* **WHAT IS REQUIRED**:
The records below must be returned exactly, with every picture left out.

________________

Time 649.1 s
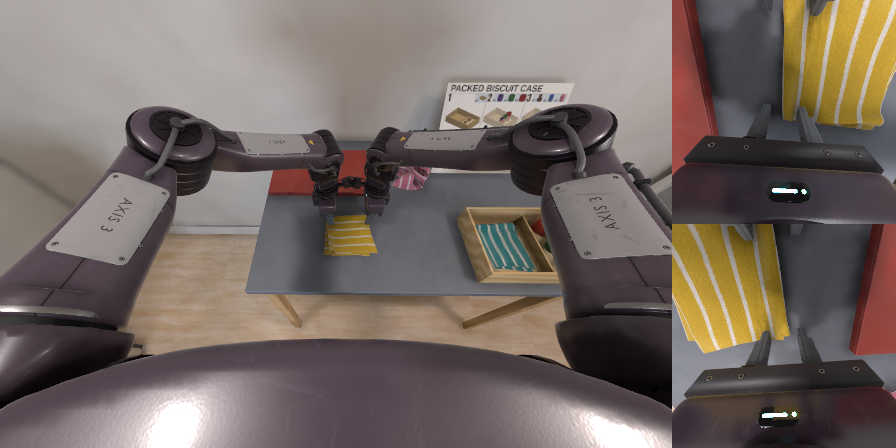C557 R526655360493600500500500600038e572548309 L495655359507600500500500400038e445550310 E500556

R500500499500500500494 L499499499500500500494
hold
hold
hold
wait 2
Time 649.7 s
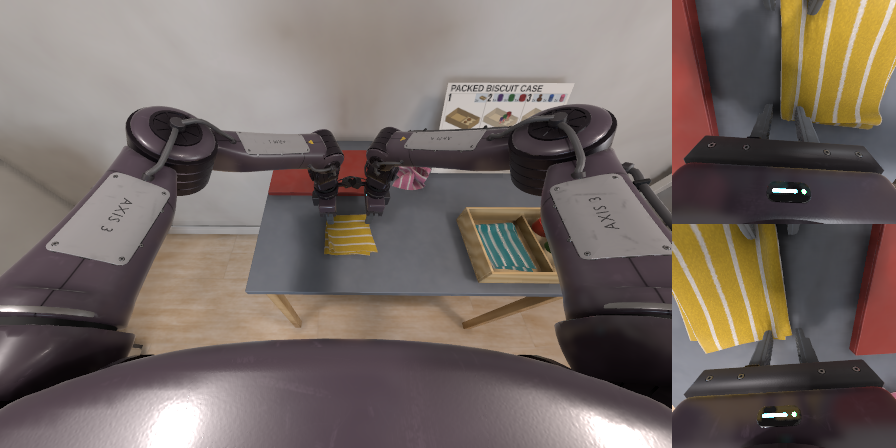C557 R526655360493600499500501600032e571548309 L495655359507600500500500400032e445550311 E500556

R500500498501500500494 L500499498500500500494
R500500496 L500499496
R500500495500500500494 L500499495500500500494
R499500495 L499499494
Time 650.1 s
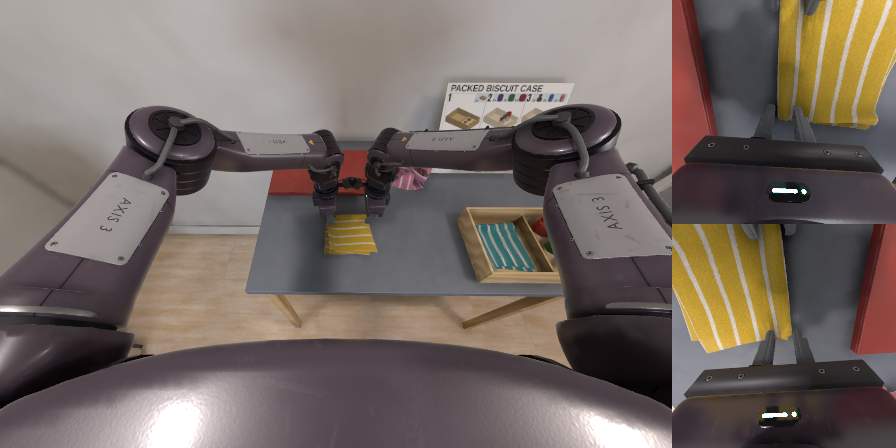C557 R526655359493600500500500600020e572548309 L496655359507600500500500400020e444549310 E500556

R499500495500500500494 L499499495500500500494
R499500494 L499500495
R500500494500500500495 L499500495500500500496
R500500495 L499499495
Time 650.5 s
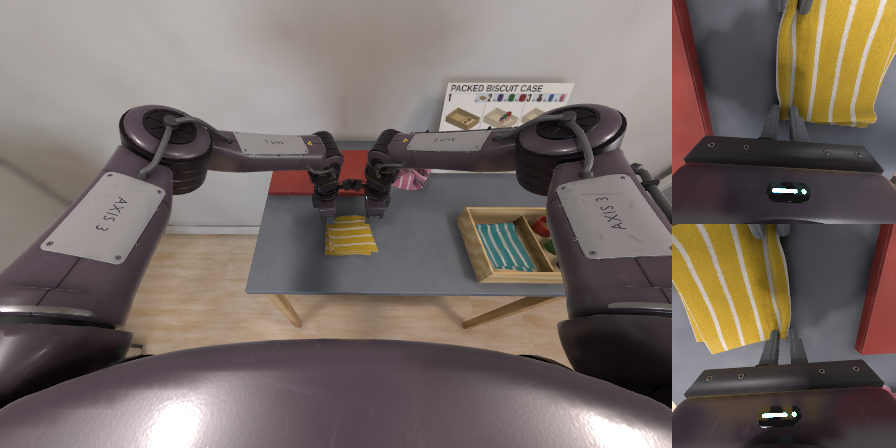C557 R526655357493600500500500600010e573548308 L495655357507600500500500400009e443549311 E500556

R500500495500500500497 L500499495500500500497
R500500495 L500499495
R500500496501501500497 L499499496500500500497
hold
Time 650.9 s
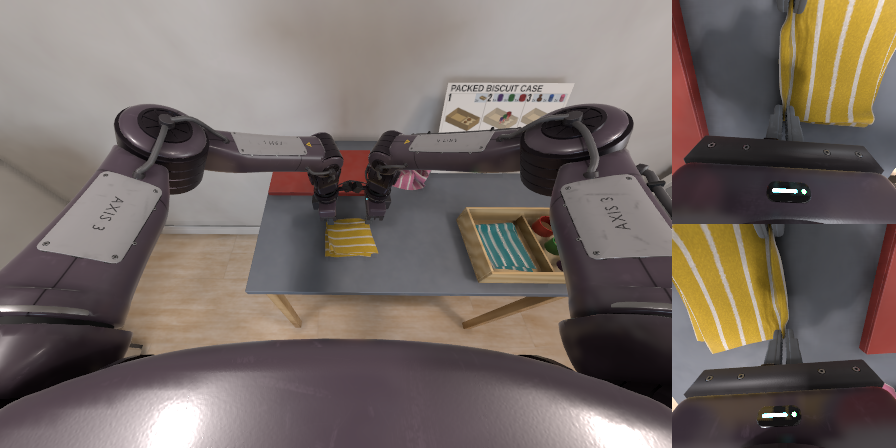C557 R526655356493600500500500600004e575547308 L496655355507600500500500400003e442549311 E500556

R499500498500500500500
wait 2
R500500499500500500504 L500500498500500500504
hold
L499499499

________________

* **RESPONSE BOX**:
Time 649.1 s
C557 R526655360493600500500500600038e572548309 L495655359507600500500500400038e445550310 E500556

R500500499500500500494 L499499499500500500494
hold
hold
hold
wait 2
Time 649.7 s
C557 R526655360493600499500501600032e571548309 L495655359507600500500500400032e445550311 E500556

R500500498501500500494 L500499498500500500494
R500500496 L500499496
R500500495500500500494 L500499495500500500494
R499500495 L499499494
Time 650.1 s
C557 R526655359493600500500500600020e572548309 L496655359507600500500500400020e444549310 E500556

R499500495500500500494 L499499495500500500494
R499500494 L499500495
R500500494500500500495 L499500495500500500496
R500500495 L499499495
Time 650.5 s
C557 R526655357493600500500500600010e573548308 L495655357507600500500500400009e443549311 E500556

R500500495500500500497 L500499495500500500497
R500500495 L500499495
R500500496501501500497 L499499496500500500497
hold
Time 650.9 s
C557 R526655356493600500500500600004e575547308 L496655355507600500500500400003e442549311 E500556

R499500498500500500500
wait 2
R500500499500500500504 L500500498500500500504
hold
L499499499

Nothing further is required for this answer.